La aprehensión de la verdad no se obtiene separando por anticipado lo mítico de lo científico, e incluyendo en la categoría primera todo cuanto no proceda del determinismo de las leyes naturales o de la experiencia. Tampoco se la capta convirtiendo en meras ideas sin savia ni calor los elementos poéticos y religiosos, desvirtuándolos, interpre-tándolos de modo que signifiquen algo completamente distinto de su sentido original. Menos todavía se llegará a la verdad rechazando por sistema determinados hechos, considerándolos inacaecidos como tales. Este es el caso de un milagro, tildado por principio de patraña o juzgado producto de fuerzas físicas que un día cabrá conocer con la misma certeza que la refracción de la luz o la dilatación térmica de los cuerpos. Ciertas tesis filosóficas pretenden ser todo el conocimiento antiguo (salvo las matemáticas y el fundamento que entonces se puso de las ciencias naturales) un conjunto de errores e ilusiones, como si los sabios de entonces no hubieran podido discernir verdad alguna ni los de hoy cupiera que se equivocasen. Con tamaña impedimenta de prejuicios, es tan difícil acercarse a la realidad como lo es a un ciego concebir una teoría de los colores.

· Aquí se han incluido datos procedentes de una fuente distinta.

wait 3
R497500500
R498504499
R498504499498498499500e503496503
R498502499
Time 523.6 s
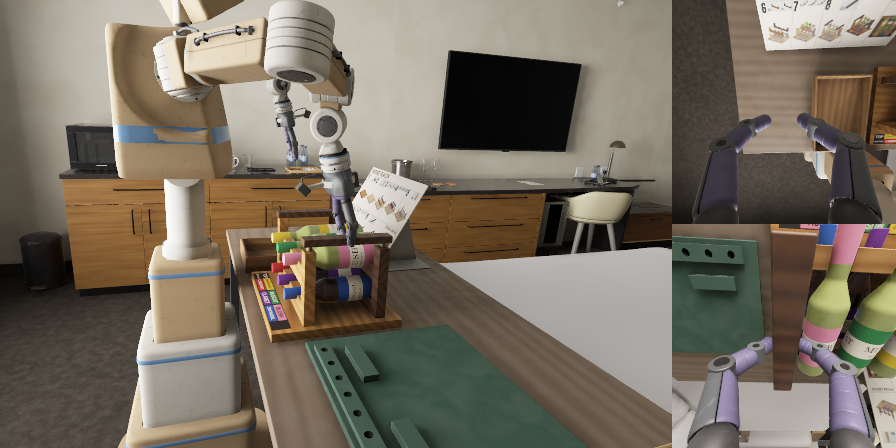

Hay que admitir (y casi huelga decirlo) que a la crítica sana le es dable descubrir la falsedad, siempre que no pretenda que todo el mundo estaba en error hasta que ella alumbró la luz. La crítica sabia no busca desmitologizar nada en el sentido de destruir una casa, dejando el terreno pelado, para elevar después un edificio nuevo, a la Corbusier. No es intolerante ni presuntuosa; empieza indagando cuidadosamente las características todas de un hecho, sus circunstancias, antecedentes, efectos, los testigos que lo presenciaron, antes de determinar si es verdadero o falso. Previamente a ese estudio mantiene en suspenso el juicio. No rechaza ni admite nada sin fundamento. Por último, intenta comprender cada suceso en toda su complejidad, no sólo como fruto de una cultura, época, región, raza y demás, sino también como expresión de una experiencia individual, que no cabe tachar de buenas a primeras de ilusión. Sólo tras un minucioso examen presenta sus conclusiones.
La crítica de ninguna manera consiste sólo en racionalizar algo, con objeto de conocer la verdad. Es un proceso complejo de com-prensión, a la vez conceptual, imaginativo, sensitivo y hasta poético, vale decir creador y actualizador de virtualidades. No vuelve abstracta la realidad, ni -como ya dijimos- la empobrece ni la obscurece, dejando lo que era concreto y claro reducido a nebulosa. Más aún; puede en muchos casos confirmar como verdadero lo que el racionalismo pretendía desmitologizar (o desvirtuar), en el sentido erróneo de la palabra. E incluso, desprendiendo de la realidad adherencias extrañas, hacer lo así renovado más concreto y presente de lo que antes era, pero sin quitarle su calidad de extraordinario.
De otra parte, adviértase que a menudo la desmitologización no es más que pasar de un mito a otro. Se rechaza, por ejemplo, la creación bíblica como expresión de una mentalidad incapaz de concebir la cosmogonía, si no es personalizándola en imágenes antropomórficas; pero ese rechazo se lleva a cabo en nombre de una filosofía agnóstica que ha elevado a la categoría de verdad inconcusa cierto método y los principios de los cuales el mismo deriva, vale decir que respecto de uno y otros renuncia a la crítica, adoptando una actitud tan irracional como la que supuestamente contribuye a formar al mito antiguo. La presunta verdad resulta, entonces, un tejido de hipótesis verificadas por hechos a los que previamente se ha modificado, de manera que puedan probar aquéllas; una oportuna extrapolación en el tiempo y el espacio convierte sucesos aislados en manifestación de una ley universal. Las entidades así creadas se personifican, igual que las antiguas, con sus respectivos nombres: materia, fuerza, evolución, gravedad, atracción, repulsión, era geológica, movimiento, medida, etc.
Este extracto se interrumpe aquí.